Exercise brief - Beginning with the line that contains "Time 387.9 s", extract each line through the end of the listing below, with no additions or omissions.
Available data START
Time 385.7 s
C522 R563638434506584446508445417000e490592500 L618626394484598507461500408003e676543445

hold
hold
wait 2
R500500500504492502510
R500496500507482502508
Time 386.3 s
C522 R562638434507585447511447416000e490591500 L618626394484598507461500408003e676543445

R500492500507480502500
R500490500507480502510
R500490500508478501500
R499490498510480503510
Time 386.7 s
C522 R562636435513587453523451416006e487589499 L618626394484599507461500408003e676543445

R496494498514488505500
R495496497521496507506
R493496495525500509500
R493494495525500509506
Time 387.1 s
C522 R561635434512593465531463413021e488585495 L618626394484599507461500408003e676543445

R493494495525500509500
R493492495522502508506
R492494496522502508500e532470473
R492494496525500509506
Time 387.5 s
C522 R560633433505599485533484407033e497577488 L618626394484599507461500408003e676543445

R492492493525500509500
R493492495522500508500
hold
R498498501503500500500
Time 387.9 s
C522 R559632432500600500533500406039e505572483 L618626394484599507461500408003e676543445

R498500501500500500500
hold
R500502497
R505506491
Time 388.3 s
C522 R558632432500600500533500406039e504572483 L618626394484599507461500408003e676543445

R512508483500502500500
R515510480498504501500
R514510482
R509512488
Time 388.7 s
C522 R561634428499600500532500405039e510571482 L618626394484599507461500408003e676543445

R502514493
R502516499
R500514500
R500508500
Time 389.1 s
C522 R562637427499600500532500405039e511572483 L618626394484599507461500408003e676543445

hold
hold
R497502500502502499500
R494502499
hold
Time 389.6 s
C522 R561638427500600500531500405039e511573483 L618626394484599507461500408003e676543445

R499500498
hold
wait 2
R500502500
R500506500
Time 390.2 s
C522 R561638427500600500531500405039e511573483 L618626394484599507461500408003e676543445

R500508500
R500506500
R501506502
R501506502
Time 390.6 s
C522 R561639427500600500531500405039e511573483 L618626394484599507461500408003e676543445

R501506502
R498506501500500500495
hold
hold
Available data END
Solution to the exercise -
Time 387.9 s
C522 R559632432500600500533500406039e505572483 L618626394484599507461500408003e676543445

R498500501500500500500
hold
R500502497
R505506491
Time 388.3 s
C522 R558632432500600500533500406039e504572483 L618626394484599507461500408003e676543445

R512508483500502500500
R515510480498504501500
R514510482
R509512488
Time 388.7 s
C522 R561634428499600500532500405039e510571482 L618626394484599507461500408003e676543445

R502514493
R502516499
R500514500
R500508500
Time 389.1 s
C522 R562637427499600500532500405039e511572483 L618626394484599507461500408003e676543445

hold
hold
R497502500502502499500
R494502499
hold
Time 389.6 s
C522 R561638427500600500531500405039e511573483 L618626394484599507461500408003e676543445

R499500498
hold
wait 2
R500502500
R500506500
Time 390.2 s
C522 R561638427500600500531500405039e511573483 L618626394484599507461500408003e676543445

R500508500
R500506500
R501506502
R501506502
Time 390.6 s
C522 R561639427500600500531500405039e511573483 L618626394484599507461500408003e676543445

R501506502
R498506501500500500495
hold
hold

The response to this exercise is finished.